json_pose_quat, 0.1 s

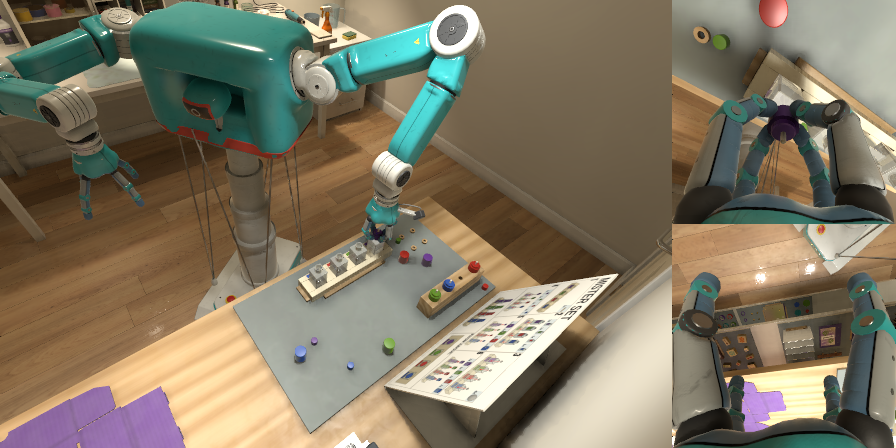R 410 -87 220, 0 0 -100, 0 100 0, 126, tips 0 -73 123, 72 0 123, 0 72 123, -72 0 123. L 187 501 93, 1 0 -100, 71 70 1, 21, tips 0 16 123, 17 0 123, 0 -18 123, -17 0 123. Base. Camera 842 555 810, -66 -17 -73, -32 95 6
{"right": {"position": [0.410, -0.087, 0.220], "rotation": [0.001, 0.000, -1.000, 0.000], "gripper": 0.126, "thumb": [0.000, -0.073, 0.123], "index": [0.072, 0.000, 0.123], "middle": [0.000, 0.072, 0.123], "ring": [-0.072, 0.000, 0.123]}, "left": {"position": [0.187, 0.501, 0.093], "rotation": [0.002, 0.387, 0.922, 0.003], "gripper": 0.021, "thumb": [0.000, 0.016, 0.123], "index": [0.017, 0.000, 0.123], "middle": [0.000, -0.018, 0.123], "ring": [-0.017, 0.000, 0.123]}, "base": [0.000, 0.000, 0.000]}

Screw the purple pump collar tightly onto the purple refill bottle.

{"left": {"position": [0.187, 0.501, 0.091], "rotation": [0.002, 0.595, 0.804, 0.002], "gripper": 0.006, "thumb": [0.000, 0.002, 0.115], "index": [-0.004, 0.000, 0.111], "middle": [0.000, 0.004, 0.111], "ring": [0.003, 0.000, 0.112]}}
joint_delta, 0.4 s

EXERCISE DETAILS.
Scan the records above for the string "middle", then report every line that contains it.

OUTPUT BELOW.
{"right": {"position": [0.410, -0.087, 0.220], "rotation": [0.001, 0.000, -1.000, 0.000], "gripper": 0.126, "thumb": [0.000, -0.073, 0.123], "index": [0.072, 0.000, 0.123], "middle": [0.000, 0.072, 0.123], "ring": [-0.072, 0.000, 0.123]}, "left": {"position": [0.187, 0.501, 0.093], "rotation": [0.002, 0.387, 0.922, 0.003], "gripper": 0.021, "thumb": [0.000, 0.016, 0.123], "index": [0.017, 0.000, 0.123], "middle": [0.000, -0.018, 0.123], "ring": [-0.017, 0.000, 0.123]}, "base": [0.000, 0.000, 0.000]}
{"left": {"position": [0.187, 0.501, 0.091], "rotation": [0.002, 0.595, 0.804, 0.002], "gripper": 0.006, "thumb": [0.000, 0.002, 0.115], "index": [-0.004, 0.000, 0.111], "middle": [0.000, 0.004, 0.111], "ring": [0.003, 0.000, 0.112]}}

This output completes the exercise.